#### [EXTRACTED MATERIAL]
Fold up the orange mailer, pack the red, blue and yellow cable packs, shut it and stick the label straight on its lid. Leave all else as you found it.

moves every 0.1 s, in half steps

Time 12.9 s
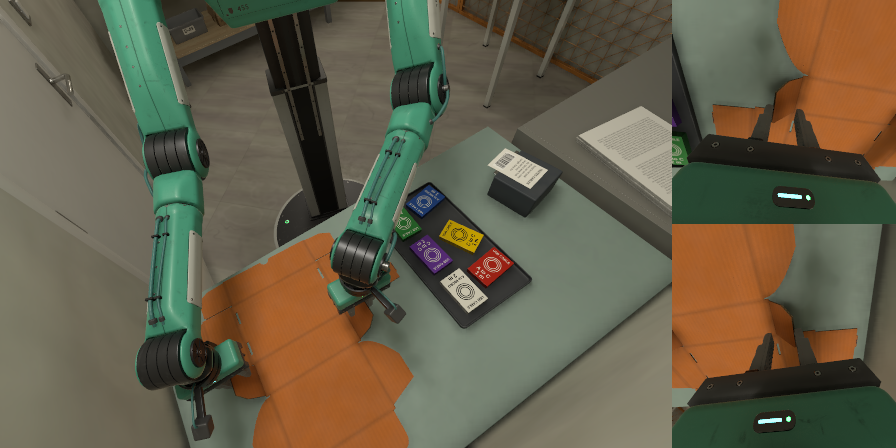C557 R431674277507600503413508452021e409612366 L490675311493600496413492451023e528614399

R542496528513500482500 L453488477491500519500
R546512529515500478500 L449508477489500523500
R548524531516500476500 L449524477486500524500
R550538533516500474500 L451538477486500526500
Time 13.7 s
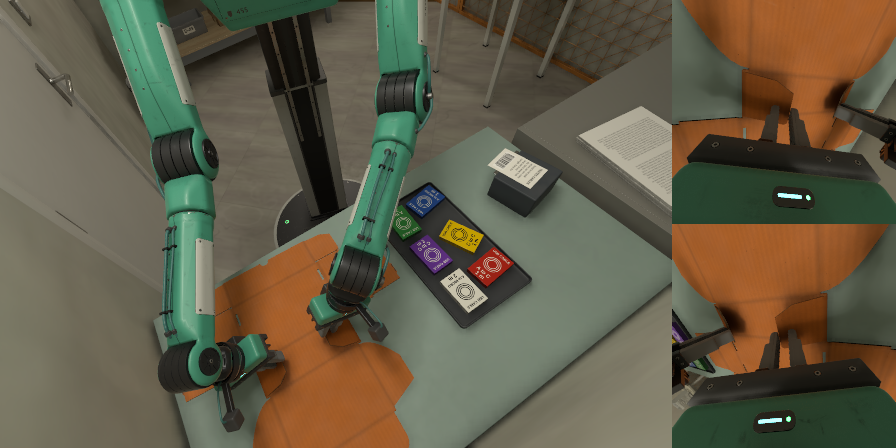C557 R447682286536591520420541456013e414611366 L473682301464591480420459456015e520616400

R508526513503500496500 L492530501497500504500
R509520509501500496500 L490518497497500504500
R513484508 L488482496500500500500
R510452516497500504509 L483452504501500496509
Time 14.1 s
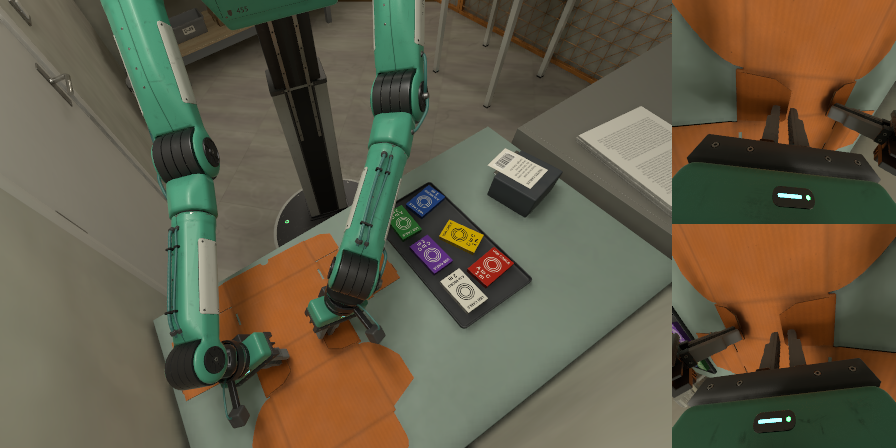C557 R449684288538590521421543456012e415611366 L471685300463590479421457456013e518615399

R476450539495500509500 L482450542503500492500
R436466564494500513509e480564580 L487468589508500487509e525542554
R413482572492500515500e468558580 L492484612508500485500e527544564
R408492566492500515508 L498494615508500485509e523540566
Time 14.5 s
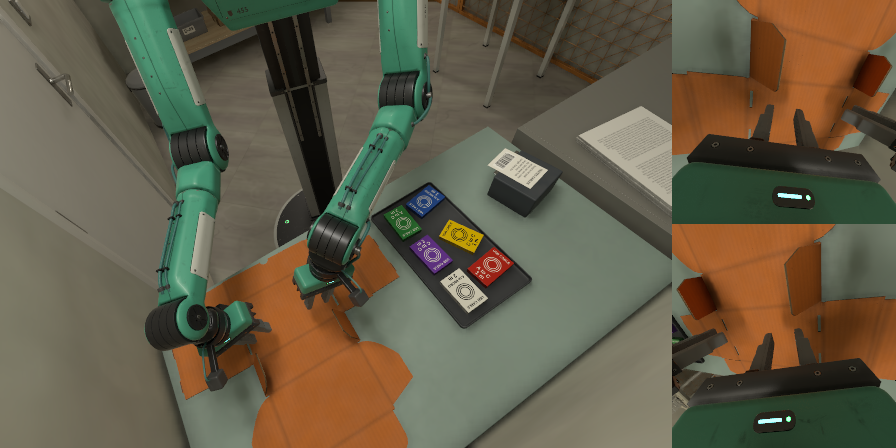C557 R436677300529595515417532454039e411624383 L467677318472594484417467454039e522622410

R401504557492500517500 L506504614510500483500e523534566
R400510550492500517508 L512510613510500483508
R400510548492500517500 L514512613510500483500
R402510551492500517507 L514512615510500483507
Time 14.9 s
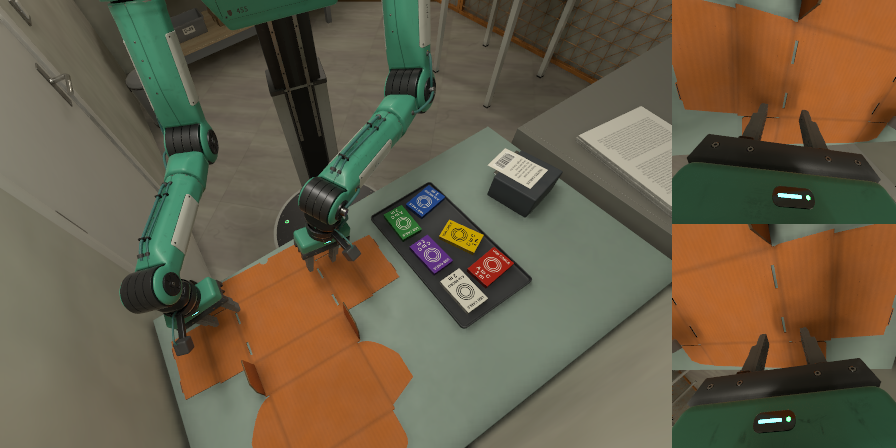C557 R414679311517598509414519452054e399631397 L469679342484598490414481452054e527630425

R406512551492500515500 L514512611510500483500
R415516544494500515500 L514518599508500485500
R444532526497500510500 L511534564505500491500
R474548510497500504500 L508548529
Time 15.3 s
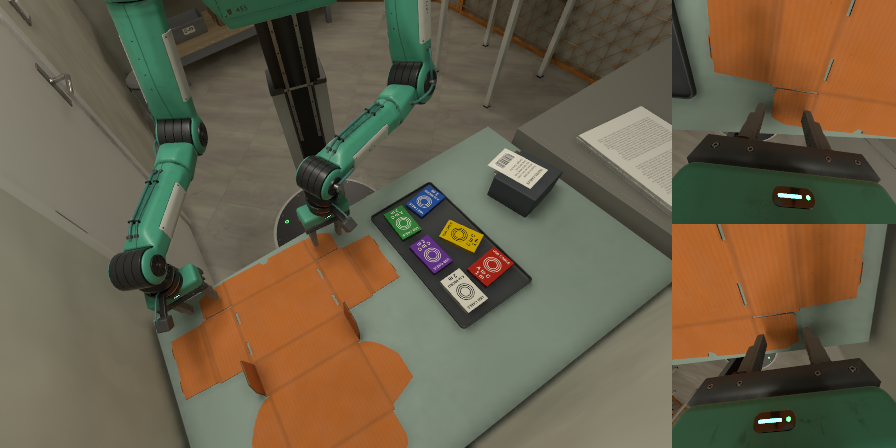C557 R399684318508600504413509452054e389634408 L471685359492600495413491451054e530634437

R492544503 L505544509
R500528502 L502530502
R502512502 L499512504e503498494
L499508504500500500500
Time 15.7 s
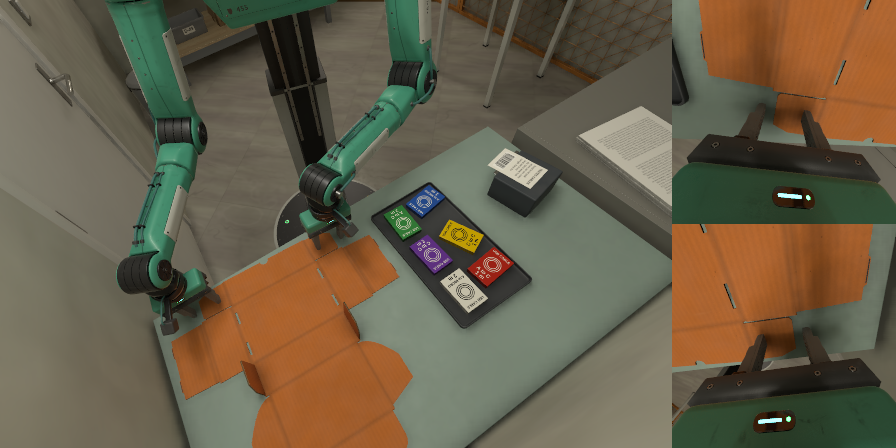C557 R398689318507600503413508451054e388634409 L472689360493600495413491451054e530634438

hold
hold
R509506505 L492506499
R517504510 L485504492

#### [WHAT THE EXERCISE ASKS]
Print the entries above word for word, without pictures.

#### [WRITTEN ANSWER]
Fold up the orange mailer, pack the red, blue and yellow cable packs, shut it and stick the label straight on its lid. Leave all else as you found it.

moves every 0.1 s, in half steps

Time 12.9 s
C557 R431674277507600503413508452021e409612366 L490675311493600496413492451023e528614399

R542496528513500482500 L453488477491500519500
R546512529515500478500 L449508477489500523500
R548524531516500476500 L449524477486500524500
R550538533516500474500 L451538477486500526500
Time 13.7 s
C557 R447682286536591520420541456013e414611366 L473682301464591480420459456015e520616400

R508526513503500496500 L492530501497500504500
R509520509501500496500 L490518497497500504500
R513484508 L488482496500500500500
R510452516497500504509 L483452504501500496509
Time 14.1 s
C557 R449684288538590521421543456012e415611366 L471685300463590479421457456013e518615399

R476450539495500509500 L482450542503500492500
R436466564494500513509e480564580 L487468589508500487509e525542554
R413482572492500515500e468558580 L492484612508500485500e527544564
R408492566492500515508 L498494615508500485509e523540566
Time 14.5 s
C557 R436677300529595515417532454039e411624383 L467677318472594484417467454039e522622410

R401504557492500517500 L506504614510500483500e523534566
R400510550492500517508 L512510613510500483508
R400510548492500517500 L514512613510500483500
R402510551492500517507 L514512615510500483507
Time 14.9 s
C557 R414679311517598509414519452054e399631397 L469679342484598490414481452054e527630425

R406512551492500515500 L514512611510500483500
R415516544494500515500 L514518599508500485500
R444532526497500510500 L511534564505500491500
R474548510497500504500 L508548529
Time 15.3 s
C557 R399684318508600504413509452054e389634408 L471685359492600495413491451054e530634437

R492544503 L505544509
R500528502 L502530502
R502512502 L499512504e503498494
L499508504500500500500
Time 15.7 s
C557 R398689318507600503413508451054e388634409 L472689360493600495413491451054e530634438

hold
hold
R509506505 L492506499
R517504510 L485504492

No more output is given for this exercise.